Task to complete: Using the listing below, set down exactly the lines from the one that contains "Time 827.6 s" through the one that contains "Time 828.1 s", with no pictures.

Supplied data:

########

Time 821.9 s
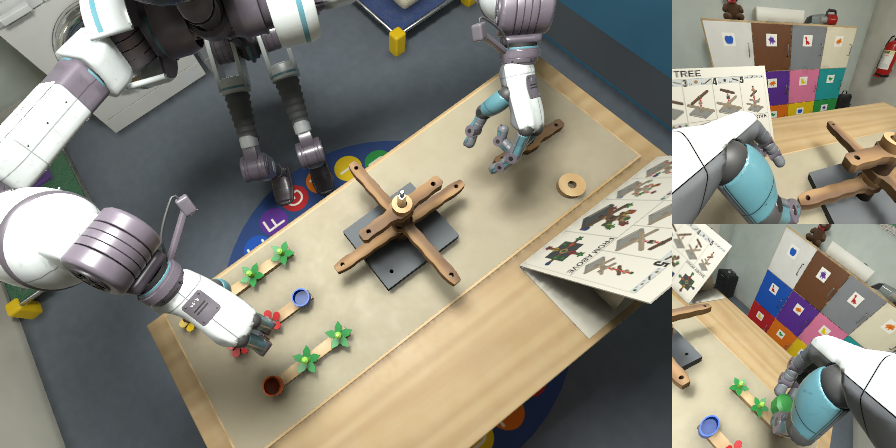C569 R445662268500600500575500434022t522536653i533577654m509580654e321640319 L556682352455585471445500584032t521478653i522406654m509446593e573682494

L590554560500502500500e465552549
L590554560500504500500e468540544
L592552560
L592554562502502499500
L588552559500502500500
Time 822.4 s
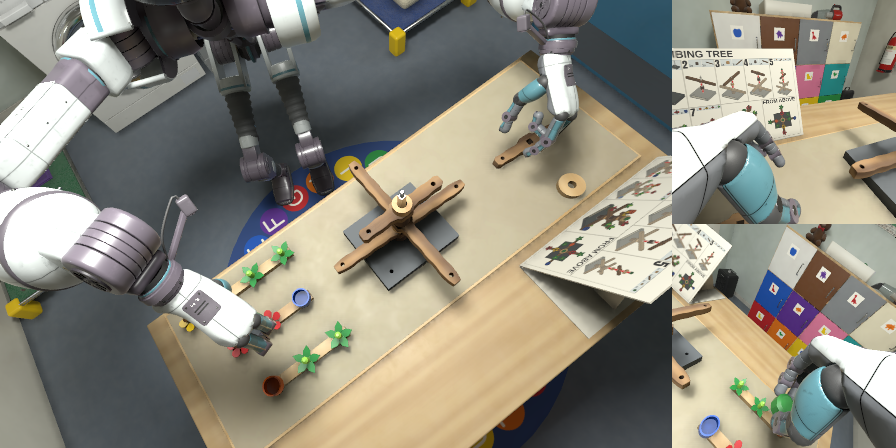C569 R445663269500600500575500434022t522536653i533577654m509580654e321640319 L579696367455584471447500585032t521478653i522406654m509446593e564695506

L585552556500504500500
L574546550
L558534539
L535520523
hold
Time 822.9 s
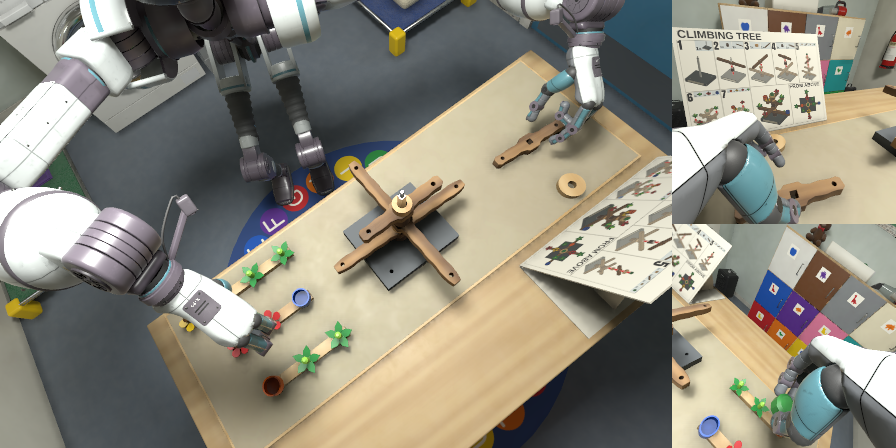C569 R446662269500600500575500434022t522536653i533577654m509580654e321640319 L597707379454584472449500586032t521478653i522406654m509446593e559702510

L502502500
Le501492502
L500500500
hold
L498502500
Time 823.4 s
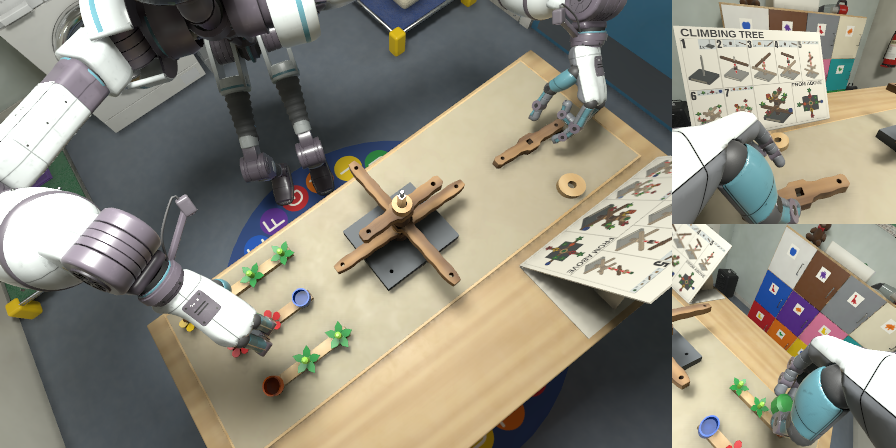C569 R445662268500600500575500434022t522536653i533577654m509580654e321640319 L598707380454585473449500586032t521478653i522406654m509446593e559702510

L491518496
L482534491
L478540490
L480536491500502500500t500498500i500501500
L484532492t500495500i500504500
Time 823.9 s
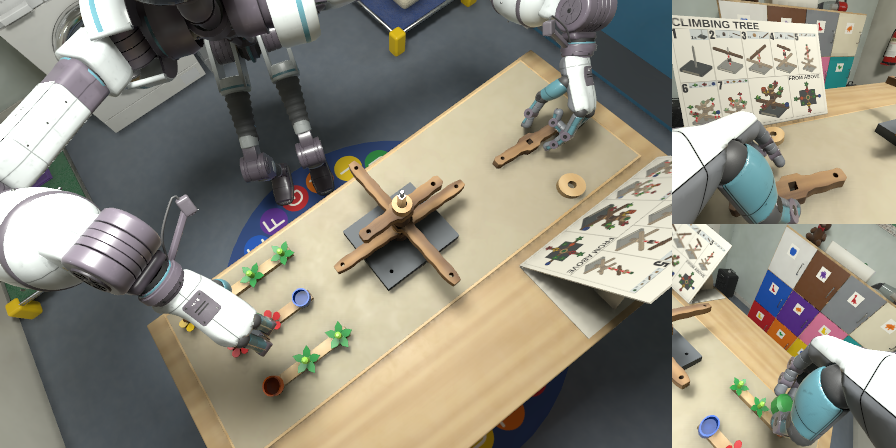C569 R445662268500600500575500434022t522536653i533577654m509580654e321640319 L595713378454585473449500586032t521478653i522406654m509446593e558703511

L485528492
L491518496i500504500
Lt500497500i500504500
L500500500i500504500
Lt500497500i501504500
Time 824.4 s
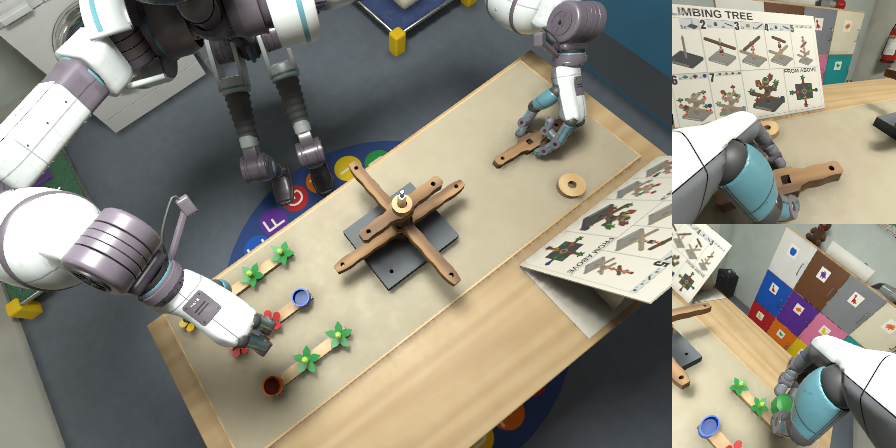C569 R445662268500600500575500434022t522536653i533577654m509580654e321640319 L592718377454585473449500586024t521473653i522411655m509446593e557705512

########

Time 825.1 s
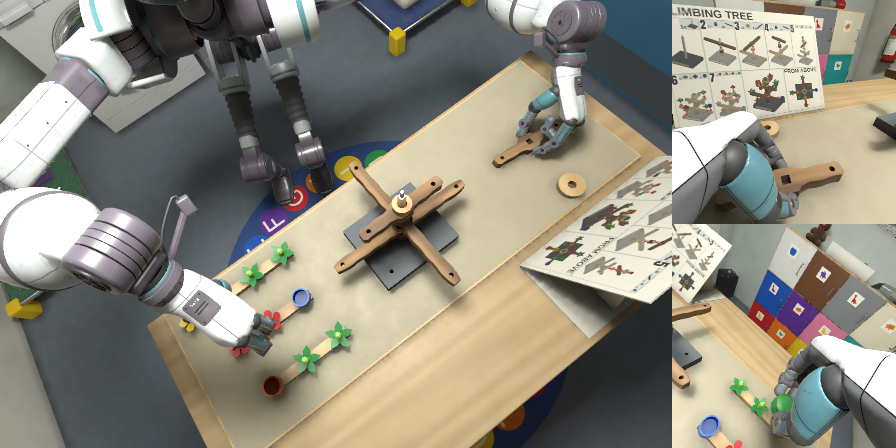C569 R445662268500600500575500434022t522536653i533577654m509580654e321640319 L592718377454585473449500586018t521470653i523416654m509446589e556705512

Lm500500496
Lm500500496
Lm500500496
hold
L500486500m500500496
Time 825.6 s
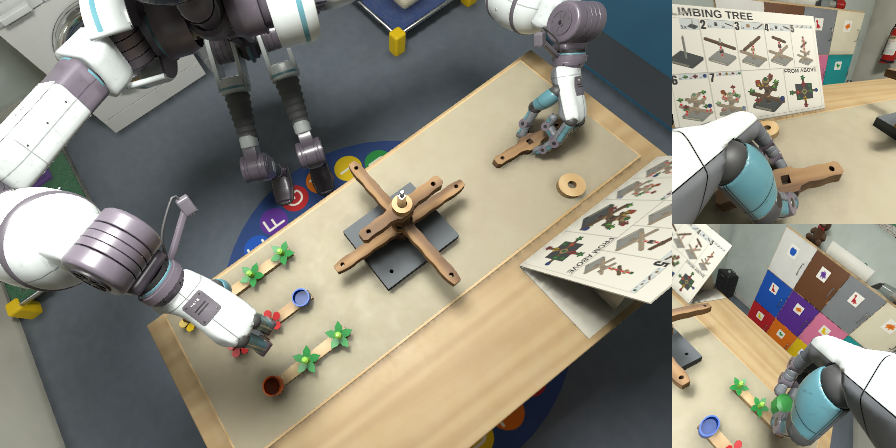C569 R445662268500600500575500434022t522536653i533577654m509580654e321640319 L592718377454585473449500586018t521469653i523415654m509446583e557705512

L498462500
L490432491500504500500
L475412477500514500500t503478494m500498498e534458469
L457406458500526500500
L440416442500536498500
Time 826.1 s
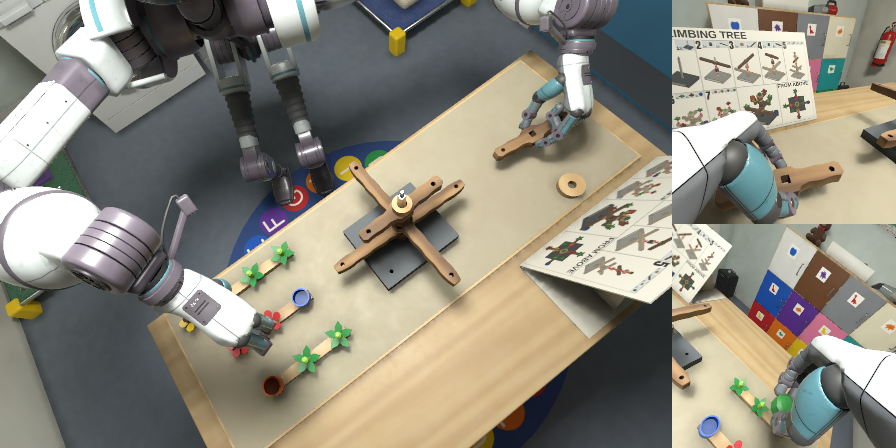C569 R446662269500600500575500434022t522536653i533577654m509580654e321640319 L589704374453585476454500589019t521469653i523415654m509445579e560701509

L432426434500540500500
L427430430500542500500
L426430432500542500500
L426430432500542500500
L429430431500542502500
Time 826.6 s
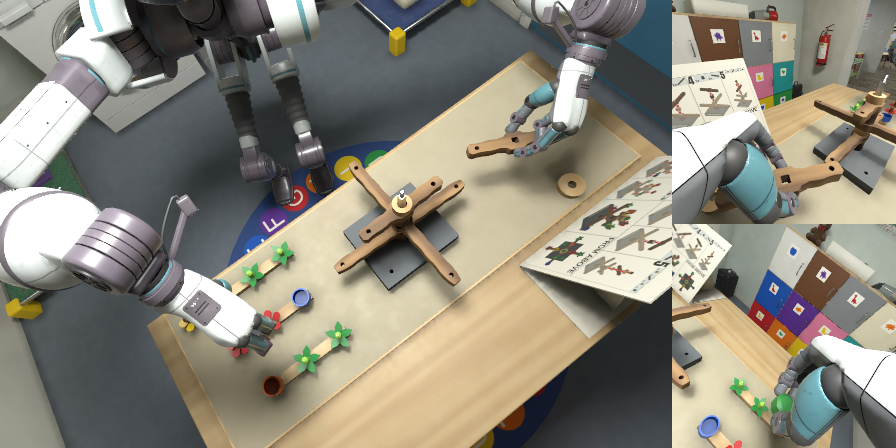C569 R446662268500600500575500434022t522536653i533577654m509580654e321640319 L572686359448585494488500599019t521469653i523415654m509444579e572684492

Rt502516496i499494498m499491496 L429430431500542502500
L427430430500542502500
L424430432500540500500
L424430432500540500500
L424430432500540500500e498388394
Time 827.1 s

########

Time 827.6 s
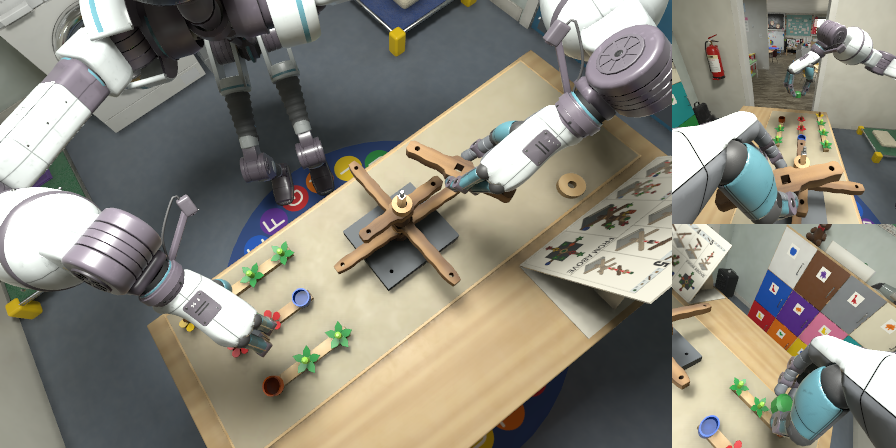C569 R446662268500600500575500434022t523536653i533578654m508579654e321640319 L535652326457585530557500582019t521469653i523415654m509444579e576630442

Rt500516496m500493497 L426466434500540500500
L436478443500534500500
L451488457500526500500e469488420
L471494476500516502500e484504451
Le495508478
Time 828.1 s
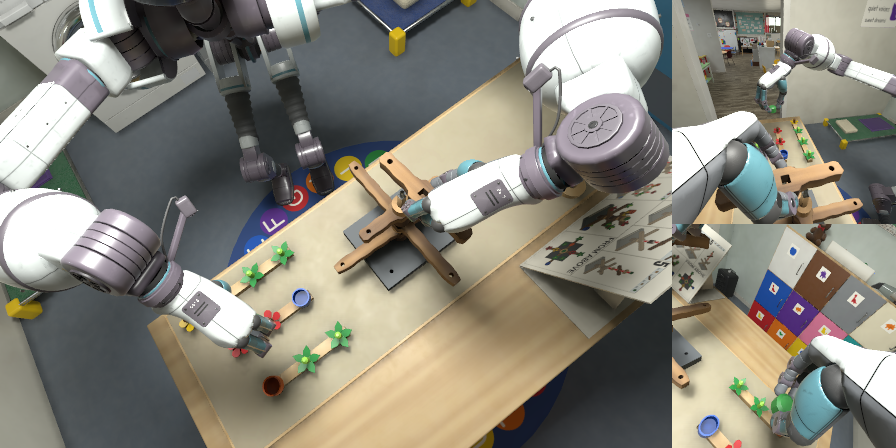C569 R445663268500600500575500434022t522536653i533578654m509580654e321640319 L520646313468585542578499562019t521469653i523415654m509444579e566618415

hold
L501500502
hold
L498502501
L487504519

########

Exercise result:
Time 827.6 s
C569 R446662268500600500575500434022t523536653i533578654m508579654e321640319 L535652326457585530557500582019t521469653i523415654m509444579e576630442

Rt500516496m500493497 L426466434500540500500
L436478443500534500500
L451488457500526500500e469488420
L471494476500516502500e484504451
Le495508478
Time 828.1 s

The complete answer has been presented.